Routledge Handbook of the Chinese Communist Party by Lam Willy Wo-Lap
Author:Lam, Willy Wo-Lap
Language: eng
Format: epub
ISBN: 9781134847440
Publisher: Taylor & Francis Ltd
Matland (1995: 167) warns that, “ambiguous policies can breed limited accountability and can lead to creation of mini-fiefdoms with leaders pursuing their own interests. These may have little, if any, connection to the public interest.” There are possible pitfalls in experimental implementation. The initial experiments by the pioneers were “policies” that operated “in areas where there is insufficient knowledge to institute programmed implementation or of how elements in the policy environment are causally connected” (ibid.: 167). Hence, the implementation “process should not be forced into an artificially constrained form” because “[p]rograms demanding conformity are likely to meet with superficial compliance efforts from local implementers” (ibid.: 167). Additionally, ambiguity offers an opportunity to learn new goals and new means insofar as adequate comparison and evaluation are made on sites under experiment such that the learning process does not occur in a random pattern (ibid.: 167). Hence it was questionable if initial local experiments constituted sufficient sources and if there was adequate comparison undertaken for effective learning through evaluation and feedback.

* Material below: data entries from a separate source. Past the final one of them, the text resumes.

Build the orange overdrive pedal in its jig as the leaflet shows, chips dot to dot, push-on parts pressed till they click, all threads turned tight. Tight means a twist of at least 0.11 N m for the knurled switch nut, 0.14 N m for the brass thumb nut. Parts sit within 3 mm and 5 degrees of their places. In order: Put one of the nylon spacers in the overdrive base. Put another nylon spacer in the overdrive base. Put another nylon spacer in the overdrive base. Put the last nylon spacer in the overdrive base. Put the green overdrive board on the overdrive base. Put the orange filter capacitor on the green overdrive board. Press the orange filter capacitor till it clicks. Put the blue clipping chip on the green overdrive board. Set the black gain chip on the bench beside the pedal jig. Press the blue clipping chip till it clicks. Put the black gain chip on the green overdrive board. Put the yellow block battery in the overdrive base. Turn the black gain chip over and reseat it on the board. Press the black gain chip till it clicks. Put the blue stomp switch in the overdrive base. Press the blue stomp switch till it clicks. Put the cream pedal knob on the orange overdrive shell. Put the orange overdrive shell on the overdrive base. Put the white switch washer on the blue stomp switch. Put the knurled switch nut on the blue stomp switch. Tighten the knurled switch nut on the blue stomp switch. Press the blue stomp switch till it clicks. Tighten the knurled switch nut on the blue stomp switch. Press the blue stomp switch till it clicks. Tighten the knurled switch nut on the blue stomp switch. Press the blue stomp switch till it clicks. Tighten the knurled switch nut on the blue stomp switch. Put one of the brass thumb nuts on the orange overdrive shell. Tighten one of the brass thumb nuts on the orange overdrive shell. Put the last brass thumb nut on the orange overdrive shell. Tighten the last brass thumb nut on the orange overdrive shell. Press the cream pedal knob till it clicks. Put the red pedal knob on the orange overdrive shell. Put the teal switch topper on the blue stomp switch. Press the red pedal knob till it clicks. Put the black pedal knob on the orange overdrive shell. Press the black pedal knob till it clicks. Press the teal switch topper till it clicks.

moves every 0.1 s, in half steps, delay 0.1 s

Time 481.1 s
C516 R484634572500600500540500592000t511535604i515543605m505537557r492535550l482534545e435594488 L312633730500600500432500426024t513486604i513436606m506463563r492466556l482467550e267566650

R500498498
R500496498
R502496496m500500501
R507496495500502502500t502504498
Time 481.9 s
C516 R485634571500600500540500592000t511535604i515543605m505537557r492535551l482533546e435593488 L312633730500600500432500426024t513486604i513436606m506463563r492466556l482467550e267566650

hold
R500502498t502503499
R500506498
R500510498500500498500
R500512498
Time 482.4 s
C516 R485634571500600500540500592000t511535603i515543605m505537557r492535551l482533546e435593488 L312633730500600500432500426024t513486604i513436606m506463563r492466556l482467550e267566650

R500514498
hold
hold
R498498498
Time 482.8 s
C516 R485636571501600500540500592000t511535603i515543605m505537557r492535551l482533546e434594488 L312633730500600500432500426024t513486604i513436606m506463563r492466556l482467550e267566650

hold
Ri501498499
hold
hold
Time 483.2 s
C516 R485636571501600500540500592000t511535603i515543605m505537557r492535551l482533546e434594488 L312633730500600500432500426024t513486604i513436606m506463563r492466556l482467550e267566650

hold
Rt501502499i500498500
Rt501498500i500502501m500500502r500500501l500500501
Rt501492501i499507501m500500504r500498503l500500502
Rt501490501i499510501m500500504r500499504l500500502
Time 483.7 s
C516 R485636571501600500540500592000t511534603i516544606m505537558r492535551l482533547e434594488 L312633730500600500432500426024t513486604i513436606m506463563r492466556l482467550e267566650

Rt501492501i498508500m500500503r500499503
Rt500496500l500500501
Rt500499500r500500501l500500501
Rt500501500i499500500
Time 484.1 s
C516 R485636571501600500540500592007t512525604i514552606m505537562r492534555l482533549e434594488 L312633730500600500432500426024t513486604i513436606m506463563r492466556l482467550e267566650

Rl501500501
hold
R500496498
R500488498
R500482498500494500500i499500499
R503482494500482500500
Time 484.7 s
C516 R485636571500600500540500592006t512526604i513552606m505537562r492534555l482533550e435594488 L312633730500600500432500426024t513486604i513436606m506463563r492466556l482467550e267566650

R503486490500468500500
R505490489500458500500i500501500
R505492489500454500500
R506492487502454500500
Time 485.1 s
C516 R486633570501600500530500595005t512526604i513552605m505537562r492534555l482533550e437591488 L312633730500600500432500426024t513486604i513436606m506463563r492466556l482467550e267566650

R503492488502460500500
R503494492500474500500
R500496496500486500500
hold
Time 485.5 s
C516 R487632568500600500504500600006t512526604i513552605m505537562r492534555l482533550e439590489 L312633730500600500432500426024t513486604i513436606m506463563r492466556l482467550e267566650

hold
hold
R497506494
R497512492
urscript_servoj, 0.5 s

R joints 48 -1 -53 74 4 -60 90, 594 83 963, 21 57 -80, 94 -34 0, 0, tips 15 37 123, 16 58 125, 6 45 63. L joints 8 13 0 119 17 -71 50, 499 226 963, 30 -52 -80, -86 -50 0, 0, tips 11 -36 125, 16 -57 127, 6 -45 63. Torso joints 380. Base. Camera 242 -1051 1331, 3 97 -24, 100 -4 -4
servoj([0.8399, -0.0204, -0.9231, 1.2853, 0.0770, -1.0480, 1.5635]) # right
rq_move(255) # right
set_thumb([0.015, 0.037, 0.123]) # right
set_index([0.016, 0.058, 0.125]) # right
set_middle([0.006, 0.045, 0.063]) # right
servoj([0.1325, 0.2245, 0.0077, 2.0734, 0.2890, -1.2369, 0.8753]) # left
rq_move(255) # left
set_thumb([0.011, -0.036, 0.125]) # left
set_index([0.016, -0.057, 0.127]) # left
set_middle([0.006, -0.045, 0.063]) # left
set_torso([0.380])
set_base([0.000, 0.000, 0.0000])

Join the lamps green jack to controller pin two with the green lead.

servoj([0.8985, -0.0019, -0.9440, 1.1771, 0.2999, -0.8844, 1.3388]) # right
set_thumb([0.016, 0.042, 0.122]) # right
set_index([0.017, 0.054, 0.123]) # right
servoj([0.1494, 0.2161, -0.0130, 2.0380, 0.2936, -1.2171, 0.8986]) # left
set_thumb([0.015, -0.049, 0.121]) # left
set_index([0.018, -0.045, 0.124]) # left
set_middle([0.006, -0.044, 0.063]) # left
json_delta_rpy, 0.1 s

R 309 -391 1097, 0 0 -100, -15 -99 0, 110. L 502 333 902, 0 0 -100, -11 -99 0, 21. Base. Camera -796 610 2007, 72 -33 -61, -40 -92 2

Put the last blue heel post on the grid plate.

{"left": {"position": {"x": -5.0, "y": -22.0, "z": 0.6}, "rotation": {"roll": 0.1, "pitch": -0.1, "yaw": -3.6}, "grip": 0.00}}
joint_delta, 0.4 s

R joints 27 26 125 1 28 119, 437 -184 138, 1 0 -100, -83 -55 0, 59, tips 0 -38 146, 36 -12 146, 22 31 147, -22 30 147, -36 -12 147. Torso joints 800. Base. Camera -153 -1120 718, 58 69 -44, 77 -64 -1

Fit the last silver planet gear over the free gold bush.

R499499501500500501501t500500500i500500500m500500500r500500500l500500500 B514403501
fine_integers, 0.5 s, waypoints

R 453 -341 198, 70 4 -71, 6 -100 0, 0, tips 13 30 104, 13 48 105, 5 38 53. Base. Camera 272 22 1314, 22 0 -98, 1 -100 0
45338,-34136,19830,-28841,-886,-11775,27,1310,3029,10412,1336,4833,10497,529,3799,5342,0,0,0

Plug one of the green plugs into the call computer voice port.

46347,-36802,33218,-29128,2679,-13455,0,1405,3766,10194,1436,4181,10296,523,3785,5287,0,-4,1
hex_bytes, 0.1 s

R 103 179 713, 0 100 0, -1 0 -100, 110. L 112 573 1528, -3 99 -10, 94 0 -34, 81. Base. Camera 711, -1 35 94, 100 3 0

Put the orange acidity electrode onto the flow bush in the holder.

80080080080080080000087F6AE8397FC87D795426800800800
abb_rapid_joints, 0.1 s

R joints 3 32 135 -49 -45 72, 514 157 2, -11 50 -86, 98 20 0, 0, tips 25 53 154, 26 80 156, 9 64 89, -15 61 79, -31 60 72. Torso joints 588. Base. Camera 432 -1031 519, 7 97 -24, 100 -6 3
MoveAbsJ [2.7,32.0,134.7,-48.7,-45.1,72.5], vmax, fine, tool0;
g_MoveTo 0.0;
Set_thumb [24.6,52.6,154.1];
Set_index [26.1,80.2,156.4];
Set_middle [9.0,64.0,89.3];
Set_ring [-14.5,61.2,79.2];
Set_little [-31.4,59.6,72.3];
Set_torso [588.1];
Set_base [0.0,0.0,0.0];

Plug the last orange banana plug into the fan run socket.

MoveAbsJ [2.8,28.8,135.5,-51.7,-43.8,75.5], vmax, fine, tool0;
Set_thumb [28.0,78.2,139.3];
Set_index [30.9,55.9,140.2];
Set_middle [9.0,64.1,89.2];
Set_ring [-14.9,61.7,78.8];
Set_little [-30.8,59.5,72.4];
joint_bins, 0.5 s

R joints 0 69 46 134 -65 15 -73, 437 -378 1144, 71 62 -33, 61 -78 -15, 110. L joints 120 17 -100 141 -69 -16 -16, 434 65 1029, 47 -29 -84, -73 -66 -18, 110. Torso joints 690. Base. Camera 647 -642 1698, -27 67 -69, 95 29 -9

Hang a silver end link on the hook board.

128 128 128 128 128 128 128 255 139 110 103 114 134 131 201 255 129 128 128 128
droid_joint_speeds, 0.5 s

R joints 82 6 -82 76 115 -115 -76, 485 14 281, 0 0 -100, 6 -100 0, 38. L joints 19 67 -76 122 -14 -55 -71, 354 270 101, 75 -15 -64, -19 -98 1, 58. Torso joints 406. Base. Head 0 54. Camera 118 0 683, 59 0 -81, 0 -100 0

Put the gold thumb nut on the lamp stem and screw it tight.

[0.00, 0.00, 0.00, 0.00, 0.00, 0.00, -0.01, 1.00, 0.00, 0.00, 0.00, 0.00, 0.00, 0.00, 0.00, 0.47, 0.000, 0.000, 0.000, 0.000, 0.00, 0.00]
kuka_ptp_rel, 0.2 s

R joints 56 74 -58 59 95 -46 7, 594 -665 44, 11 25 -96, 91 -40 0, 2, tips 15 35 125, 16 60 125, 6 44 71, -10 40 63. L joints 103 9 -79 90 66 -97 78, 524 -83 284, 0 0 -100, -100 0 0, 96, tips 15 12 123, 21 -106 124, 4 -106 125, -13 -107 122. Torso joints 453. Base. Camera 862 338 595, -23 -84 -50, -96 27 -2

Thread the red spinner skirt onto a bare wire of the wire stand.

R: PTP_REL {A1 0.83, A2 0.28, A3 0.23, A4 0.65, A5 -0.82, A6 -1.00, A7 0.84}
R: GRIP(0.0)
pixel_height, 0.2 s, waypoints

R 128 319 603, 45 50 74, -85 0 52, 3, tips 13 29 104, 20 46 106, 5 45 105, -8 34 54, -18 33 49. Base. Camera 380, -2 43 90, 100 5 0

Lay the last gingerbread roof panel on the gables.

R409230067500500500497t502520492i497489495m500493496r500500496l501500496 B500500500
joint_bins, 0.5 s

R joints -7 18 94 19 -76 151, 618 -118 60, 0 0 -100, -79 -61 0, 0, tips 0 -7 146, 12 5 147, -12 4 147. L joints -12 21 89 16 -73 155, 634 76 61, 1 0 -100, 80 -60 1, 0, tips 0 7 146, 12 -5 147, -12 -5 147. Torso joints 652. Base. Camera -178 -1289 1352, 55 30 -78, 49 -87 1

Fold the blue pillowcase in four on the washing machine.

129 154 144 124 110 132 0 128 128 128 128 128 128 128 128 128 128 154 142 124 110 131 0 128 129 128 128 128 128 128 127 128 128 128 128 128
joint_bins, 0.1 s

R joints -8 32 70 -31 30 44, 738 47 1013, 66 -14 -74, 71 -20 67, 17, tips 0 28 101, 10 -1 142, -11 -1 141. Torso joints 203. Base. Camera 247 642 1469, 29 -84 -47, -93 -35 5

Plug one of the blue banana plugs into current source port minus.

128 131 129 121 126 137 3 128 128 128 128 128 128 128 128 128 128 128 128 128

In experimental implementation, the system (unlike that in administrative implementation) is open to environmental influence. The “opportunities are excellent for bureaucratic entrepreneurs to create policies to deal with local needs” (ibid.: 166). It is in this sense that experimental implementation offers “an opportunity for policy learning rather than achieving policy outcomes” and the “process requires a conscious realization that learning is the goal” (ibid.: 167). But, such a policy learning process ceased as soon as the reform took center stage. While the RTFR policy goal to reduce the peasant burden was clear, the means to achieve such a goal was contradictory, notwithstanding differing conditions in the local contexts. Göbel (2011: 165) judges that the central government’s role in the reform is not a creative one because:
the course of the reform was chartered mainly at the county and sub-county levels. In contrast to the central government, which fixed the parameters and outlined the directions of the reform, and these local actors, which fine-tuned, implemented, or resisted it, the provincial governments played the role of a switchboard without getting too deeply involved in the reform.